La considerazione che “gli essere umani sono più simili a miraggi che ad architravi”, anche non fosse mutuata da un’affermazione di uno scienziato del calibro di Hofstadter, risentirebbe e meriterebbe comunque una adeguata riflessione.
Riflessione da compendiare nell’esito di una quotidiana e spontanea osservazione del comportamento dell’ “umanottero” (cit. A Busi), quale dato essenziale di partenza.
In questo senso, l’attendibilità antropologica del fenomeno della parvenza ed, in specie, del vacillamento, è da ammettersi anche solo “per passaparola”, laddove l’effetto è ben visibile fin dalla fase dialogica, fin da un elementare esercizio di interazione sociale.

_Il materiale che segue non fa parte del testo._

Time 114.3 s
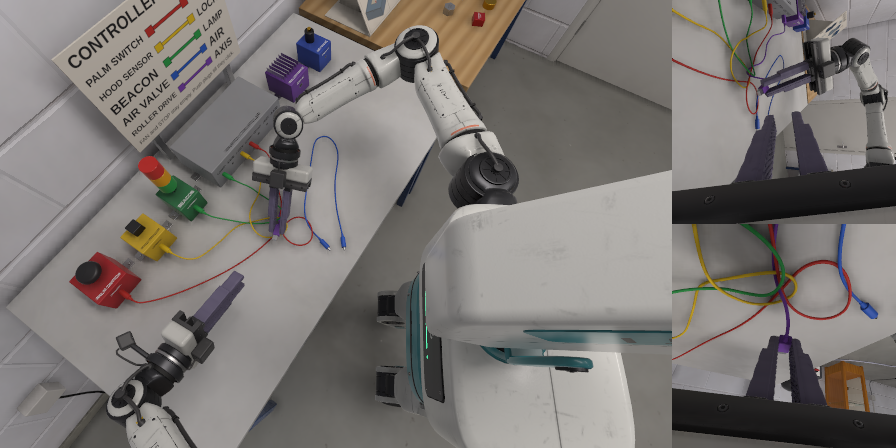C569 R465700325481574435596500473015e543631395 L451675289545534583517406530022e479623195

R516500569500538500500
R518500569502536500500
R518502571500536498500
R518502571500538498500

In buona sostanza, resta valido il riferimento, complessificato da giornaliere fluttuazioni emotive e stilistiche, al detto Zen: “qualunque cosa tu faccia, non oscillare” (non escludendo a tal fine l’uso correttivo del kyosaku, l’apposito bastone educativo).
Stante la premessa, l’apparente graniticità di passo di questo “umanottero” bene esprime il suo stato di allerta. Ed altrettanto bene risponde alle sue precipitose fughe dalla socialità, vista come insidia o perdita di tempo.

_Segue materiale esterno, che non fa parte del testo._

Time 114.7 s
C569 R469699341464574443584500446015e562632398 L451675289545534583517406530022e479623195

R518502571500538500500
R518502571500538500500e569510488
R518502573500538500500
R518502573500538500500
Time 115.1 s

A prescindere, la stessa comunicazione, come ogni forma d’espressione linguistica, è immaginabilmente addensata di retrospettive, intrisa di inferenze, innestata di velatezze.
Per tale motivo, intrapresa una determinata direzione, essa non viene usualmente proseguita, se non per brevi tratti, perdendosi nella ricerca di costanti conferme sulla giustezza del singolo passo, in un gravoso alternarsi di certezza e dubbio, di ragione e torto, di soddisfazione e rimorso.
Per l’ “umanottero” (cit.) diviene quindi fisio-logico vacillare dinanzi alla pseudo-verità della sua stessa affermazione. In specie, quando la prima versione viene sconfessata da una possibile alternativa.
E quando quest’ultima, a tale proposito, ri-guadagna la qualità derivante dall’incrinatura della precedente.
Pertanto, seppur “la verità erra incognita tra gli uomini”, citando Pascal (ma anche un recente brano di Vasco Rossi), si riesce ad ottenere un passo ragionevolmente stabile nel momento in cui l’individuo si appropria del valore dell’esperienza, come appiglio solido e solidale.